Она забрала из моих рук чашку с давно холодным чаем и вылила его в раковину.

– Не жди от меня осуждения и речей в стиле – надо уметь прощать и закон наше все. К сожалению, я сам, работая столько лет в системе, как никто знаю, насколько она несовершенна, как легко ее прогнуть, обойти и даже нагло поиметь. И тогда обычным людям приходится брать на себя ее функции, насколько бы противозаконно это ни было. Я не скажу, что твой поступок был правильным, мне вроде как не полагается даже так думать. Но иногда, сталкиваясь с подобными случаями по работе, мне кажется, что лучше так, чем остаток жизни жить, ощущая унижение свое и близких и вину за то, что подонки ходят дальше по земле и сеют несчастья вокруг себя.

– Я не сожалею о своем поступке. Нет. Я никогда себе не прощу невнимательности, слабости, считай, предательства близкого человека, которому была нужна. У меня было так много, на самом деле, настолько больше, чем есть у большинства людей, и я разменяла это все на суету, рутину, гордыню, а потом на жалость к себе, когда все разрушилось. Я и сейчас все еще такая.

– Так, стоп! – решительно прервал я ненужный поворот в разговоре и невольно поморщился от резкой боли в плече, пострадавшем от бутылки. – А вот это лишнее, Влада. Обвиняя себя в чем-то, ты разве повернешь время вспять и все исправишь? Распиная себя, компенсируешь хоть каплю нанесенного ущерба? Не ты инициировала цепь этих событий, не ты повинна во всех обстоятельствах, и не тебе брать на себя всю вину. Суть не в том, как для всех вовлеченных закончилась эта история. Обрекать себя на всю ответственность абсолютно неверно. Мне стыдно сейчас пользоваться таким избитым и немного нечестным приемом, но вспомни – твоя сестра тебя хоть раз в чем-то обвинила?

Возможно, я говорю резче, чем стоило бы, но вот этот момент, когда люди, по сути жертвы ситуации, начинают навешивать на себя груз вины, всегда выводит меня из себя.

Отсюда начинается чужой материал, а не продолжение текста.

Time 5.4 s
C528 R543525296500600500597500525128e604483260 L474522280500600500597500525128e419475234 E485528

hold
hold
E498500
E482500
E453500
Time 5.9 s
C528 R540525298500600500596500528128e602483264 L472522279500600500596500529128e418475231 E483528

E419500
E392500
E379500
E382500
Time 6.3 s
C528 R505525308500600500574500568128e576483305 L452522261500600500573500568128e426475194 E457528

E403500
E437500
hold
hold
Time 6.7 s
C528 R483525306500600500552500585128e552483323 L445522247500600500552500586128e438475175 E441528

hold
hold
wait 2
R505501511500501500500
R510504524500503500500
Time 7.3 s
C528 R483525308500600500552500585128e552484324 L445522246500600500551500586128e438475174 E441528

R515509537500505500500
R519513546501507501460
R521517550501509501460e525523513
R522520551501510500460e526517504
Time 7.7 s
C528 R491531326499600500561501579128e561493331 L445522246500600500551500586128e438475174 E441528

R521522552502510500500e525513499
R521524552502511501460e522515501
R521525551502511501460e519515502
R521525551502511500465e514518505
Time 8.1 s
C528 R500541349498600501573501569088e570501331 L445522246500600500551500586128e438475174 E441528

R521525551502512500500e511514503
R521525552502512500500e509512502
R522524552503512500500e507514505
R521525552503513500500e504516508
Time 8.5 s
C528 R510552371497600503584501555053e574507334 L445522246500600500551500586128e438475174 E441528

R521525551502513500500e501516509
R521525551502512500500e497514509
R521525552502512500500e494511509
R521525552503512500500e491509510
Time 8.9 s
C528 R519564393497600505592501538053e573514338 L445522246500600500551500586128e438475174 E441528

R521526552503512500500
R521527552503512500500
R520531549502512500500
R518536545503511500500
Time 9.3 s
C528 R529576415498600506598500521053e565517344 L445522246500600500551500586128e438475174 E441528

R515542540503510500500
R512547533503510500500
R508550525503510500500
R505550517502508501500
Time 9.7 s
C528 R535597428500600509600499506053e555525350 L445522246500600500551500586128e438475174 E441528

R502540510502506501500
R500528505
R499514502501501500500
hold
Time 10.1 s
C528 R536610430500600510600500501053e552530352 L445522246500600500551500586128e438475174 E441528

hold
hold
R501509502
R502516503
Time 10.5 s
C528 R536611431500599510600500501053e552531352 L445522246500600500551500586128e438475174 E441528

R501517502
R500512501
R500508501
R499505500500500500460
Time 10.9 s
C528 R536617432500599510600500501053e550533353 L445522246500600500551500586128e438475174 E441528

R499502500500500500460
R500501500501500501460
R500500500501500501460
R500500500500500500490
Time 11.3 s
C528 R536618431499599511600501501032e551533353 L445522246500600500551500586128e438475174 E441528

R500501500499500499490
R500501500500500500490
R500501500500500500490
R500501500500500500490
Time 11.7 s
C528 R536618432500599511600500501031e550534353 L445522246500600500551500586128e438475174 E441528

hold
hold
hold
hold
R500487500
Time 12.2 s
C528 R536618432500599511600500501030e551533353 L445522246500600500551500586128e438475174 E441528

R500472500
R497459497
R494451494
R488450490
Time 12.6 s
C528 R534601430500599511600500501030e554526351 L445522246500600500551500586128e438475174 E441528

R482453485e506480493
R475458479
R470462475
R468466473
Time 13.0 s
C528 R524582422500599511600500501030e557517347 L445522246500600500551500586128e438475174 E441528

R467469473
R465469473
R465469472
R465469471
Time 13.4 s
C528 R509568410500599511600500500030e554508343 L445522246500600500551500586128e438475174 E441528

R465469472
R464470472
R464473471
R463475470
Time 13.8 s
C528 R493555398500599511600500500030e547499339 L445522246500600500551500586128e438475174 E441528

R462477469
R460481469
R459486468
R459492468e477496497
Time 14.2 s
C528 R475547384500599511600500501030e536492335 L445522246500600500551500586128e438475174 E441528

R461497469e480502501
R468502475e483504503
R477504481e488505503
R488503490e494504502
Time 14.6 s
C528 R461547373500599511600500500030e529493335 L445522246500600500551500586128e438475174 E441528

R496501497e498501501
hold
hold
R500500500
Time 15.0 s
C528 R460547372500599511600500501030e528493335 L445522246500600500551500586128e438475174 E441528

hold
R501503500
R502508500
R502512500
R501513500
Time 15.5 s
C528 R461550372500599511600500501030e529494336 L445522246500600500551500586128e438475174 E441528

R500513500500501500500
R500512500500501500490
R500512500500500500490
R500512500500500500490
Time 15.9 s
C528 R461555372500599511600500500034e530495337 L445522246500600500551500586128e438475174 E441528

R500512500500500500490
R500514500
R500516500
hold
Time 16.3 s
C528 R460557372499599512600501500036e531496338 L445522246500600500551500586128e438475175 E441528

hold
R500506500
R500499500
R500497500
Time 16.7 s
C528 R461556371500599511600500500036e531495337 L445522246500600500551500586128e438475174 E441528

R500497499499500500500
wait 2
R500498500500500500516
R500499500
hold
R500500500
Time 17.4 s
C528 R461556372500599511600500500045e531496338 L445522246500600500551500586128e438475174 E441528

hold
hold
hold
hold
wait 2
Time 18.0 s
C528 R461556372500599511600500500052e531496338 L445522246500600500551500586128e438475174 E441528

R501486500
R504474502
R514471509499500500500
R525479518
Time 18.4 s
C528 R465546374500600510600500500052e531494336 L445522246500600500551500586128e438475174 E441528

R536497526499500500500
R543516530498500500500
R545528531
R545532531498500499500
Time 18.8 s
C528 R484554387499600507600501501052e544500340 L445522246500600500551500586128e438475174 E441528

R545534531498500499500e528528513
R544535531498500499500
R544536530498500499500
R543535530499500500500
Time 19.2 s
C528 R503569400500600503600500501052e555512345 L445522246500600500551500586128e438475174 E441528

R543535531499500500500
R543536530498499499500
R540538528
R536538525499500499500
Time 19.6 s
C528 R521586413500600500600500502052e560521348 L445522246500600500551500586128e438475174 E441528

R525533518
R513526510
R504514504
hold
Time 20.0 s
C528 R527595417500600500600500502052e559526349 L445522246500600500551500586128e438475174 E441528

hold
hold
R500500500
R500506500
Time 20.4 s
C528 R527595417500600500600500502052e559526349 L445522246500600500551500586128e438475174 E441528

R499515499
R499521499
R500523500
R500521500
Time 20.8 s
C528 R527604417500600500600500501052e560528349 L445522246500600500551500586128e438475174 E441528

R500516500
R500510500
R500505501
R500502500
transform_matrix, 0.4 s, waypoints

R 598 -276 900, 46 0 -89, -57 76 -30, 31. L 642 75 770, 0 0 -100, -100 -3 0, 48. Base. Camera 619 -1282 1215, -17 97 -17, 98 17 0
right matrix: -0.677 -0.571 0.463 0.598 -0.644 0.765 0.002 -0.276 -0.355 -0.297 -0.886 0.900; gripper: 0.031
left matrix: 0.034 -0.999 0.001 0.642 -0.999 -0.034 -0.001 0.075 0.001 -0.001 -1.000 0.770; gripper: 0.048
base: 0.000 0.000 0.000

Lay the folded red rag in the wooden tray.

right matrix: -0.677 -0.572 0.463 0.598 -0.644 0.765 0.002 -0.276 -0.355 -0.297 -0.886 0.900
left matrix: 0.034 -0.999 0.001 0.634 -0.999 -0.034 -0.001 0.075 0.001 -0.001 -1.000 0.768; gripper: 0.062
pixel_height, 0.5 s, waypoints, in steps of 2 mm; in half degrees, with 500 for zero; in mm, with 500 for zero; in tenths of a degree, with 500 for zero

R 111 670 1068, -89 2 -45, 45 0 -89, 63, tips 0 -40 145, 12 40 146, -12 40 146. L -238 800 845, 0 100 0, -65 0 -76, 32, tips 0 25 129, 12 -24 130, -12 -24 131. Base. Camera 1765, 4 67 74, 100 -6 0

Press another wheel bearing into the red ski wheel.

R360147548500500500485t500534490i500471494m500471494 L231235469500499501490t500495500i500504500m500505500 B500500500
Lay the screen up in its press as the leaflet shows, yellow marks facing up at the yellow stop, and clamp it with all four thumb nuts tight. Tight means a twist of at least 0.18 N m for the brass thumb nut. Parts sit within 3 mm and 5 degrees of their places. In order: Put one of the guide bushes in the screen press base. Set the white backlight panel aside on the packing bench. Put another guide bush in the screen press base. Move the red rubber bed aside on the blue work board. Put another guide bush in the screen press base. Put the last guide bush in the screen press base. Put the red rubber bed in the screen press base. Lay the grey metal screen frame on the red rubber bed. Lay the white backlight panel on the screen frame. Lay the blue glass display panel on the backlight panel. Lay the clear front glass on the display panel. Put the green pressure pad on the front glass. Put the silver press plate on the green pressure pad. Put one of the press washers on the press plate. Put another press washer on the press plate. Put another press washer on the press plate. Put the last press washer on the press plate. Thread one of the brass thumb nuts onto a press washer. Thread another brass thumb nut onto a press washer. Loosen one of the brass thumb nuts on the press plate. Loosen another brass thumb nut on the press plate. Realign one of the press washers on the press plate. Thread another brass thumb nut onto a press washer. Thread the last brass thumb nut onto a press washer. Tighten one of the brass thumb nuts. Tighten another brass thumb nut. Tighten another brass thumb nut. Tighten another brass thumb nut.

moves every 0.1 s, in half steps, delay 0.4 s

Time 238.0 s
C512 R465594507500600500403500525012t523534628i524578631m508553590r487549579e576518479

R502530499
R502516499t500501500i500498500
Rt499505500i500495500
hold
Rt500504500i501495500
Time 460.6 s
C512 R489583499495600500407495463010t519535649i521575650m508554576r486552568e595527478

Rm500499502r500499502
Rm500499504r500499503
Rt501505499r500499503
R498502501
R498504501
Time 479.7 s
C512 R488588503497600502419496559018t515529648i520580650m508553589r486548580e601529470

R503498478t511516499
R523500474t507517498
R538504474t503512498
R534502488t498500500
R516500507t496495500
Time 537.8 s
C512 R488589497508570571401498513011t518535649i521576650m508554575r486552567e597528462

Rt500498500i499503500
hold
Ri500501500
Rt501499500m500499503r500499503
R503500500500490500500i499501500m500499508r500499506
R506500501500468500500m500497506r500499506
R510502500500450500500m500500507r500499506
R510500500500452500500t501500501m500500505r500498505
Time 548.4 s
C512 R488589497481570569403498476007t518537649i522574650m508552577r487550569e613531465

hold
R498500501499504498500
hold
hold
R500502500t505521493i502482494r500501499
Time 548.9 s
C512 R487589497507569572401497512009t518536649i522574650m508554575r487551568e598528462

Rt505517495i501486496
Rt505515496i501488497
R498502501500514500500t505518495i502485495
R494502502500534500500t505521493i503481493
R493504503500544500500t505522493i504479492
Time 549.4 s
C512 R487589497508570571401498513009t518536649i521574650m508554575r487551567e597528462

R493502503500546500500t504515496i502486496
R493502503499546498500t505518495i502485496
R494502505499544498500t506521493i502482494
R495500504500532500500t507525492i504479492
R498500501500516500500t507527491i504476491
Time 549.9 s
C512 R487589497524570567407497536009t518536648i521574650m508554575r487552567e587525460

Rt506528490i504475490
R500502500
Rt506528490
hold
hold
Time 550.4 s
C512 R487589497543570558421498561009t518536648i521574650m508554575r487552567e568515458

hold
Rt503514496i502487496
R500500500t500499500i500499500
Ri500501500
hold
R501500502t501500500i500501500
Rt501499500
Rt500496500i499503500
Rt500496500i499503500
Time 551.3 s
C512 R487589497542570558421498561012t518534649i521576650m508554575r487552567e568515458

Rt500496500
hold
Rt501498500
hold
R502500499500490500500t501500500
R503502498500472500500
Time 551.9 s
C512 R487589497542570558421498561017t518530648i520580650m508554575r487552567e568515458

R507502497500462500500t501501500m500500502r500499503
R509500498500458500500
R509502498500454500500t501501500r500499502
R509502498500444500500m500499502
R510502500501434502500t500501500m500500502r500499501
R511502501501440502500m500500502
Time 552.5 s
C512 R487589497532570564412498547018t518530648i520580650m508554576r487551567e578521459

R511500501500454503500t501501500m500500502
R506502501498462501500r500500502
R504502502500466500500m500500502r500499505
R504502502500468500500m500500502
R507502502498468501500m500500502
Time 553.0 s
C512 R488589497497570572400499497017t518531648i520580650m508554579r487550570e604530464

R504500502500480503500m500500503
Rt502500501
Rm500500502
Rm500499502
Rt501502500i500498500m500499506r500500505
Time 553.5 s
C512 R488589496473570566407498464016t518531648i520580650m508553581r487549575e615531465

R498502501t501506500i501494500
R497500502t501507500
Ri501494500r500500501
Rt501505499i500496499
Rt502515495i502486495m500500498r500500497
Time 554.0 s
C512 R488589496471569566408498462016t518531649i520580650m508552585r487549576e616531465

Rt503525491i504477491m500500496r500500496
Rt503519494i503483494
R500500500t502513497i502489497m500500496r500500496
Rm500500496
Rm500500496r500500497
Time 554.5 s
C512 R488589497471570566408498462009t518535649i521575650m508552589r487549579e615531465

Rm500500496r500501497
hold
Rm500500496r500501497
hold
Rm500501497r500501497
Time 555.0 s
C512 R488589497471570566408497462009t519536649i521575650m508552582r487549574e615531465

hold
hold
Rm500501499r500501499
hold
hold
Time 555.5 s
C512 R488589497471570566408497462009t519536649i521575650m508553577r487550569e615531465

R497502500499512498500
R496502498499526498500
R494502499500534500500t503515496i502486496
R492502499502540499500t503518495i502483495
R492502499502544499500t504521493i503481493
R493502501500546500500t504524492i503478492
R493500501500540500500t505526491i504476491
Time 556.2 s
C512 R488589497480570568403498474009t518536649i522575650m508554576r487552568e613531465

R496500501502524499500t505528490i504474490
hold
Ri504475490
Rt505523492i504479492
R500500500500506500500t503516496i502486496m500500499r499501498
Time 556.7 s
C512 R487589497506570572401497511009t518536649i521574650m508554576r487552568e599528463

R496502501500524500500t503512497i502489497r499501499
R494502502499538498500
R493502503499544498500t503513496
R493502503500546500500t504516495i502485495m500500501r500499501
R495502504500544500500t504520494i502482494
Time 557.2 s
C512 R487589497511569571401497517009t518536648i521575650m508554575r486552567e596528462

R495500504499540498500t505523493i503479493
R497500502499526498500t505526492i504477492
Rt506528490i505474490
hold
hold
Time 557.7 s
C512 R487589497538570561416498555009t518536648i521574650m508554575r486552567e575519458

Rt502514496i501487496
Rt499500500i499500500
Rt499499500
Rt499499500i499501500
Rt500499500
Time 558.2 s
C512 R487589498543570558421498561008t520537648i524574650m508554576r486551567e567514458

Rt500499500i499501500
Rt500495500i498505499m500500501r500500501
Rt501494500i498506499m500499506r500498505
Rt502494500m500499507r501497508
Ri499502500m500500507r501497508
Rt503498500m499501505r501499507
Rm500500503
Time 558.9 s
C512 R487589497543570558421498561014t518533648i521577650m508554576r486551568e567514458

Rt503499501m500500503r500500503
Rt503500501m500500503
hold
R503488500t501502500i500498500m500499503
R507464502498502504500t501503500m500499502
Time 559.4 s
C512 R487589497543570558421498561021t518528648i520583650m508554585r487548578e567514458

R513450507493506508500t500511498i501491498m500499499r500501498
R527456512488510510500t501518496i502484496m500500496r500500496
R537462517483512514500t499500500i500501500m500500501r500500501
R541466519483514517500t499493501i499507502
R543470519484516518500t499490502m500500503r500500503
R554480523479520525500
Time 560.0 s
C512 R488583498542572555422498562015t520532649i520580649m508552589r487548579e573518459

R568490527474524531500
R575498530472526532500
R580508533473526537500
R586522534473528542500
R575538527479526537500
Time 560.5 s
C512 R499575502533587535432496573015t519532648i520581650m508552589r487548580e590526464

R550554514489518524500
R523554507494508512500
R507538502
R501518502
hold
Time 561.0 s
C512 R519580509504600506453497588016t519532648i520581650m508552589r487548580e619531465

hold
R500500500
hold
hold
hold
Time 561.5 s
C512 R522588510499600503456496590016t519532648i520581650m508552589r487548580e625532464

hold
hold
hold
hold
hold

Почему всякие подонки и реальные преступники никогда не страдают желанием самобичевания и живут, не парясь, пока не прижмешь их к ногтю, а порядочные люди ковыряют себя, выискивая свои косяки? Может, это как-то и обусловлено психологически и где-то правильно, но я плевал на это и не хочу принимать подобную точку зрения. В гробу я такую психологию видал!

– Нет, Ева никогда не стала бы… – затрясла головой Влада. – Но я и сама…

– Сама что? Сама вынесла себе приговор, сама его и приводишь в исполнение столько лет, разрушая то малое, что осталось от твоей разодранной в клочья души? Думаешь, Ева, которая тебя любила, смогла бы перенести это? Не ты ее убила, а те подонки. Не ты потеряла мужа, а его собственная слабость и эгоизм разрушили вашу семью. Не твоя вина, что система правосудия гнилая и равнодушная, и всякие твари не только не получают по заслугам, но и становятся гребаными символами нашего времени и примером для подражания для таких же порченных и убогих умом и душой. – Рассердившись, я заходил по кухне, кривясь от все усиливающейся пульсации в районе ключицы.

Влада следила на мной, и ее поза стала немного оборонительной, но уже без тени прежнего отчаянья, и я считаю, что так и надо. По мне всегда лучше злиться, чем окунать себя в дерьмо собственными же руками, причем по большому счету незаслуженно.

– Почему тогда если ты так считаешь, то сам не отпустишь себе грехи? Отчего не уйдешь из системы, в которую не веришь и презираешь? – Ага, а вот и ответный выпад. Браво, Влада, мне нравится, когда ты показываешь зубы.

– Потому что поучать других всегда проще, чем что-то сделать самому. Не замечала разве? – усмехнулся я. – И если я и другие, сохранившие хоть каплю совести, уйдут из органов, кто там останется, кроме взяточников, тайных властолюбцев или безразличных ко всему бюрократов?

Влада опустила глаза и нахмурилась, кивая.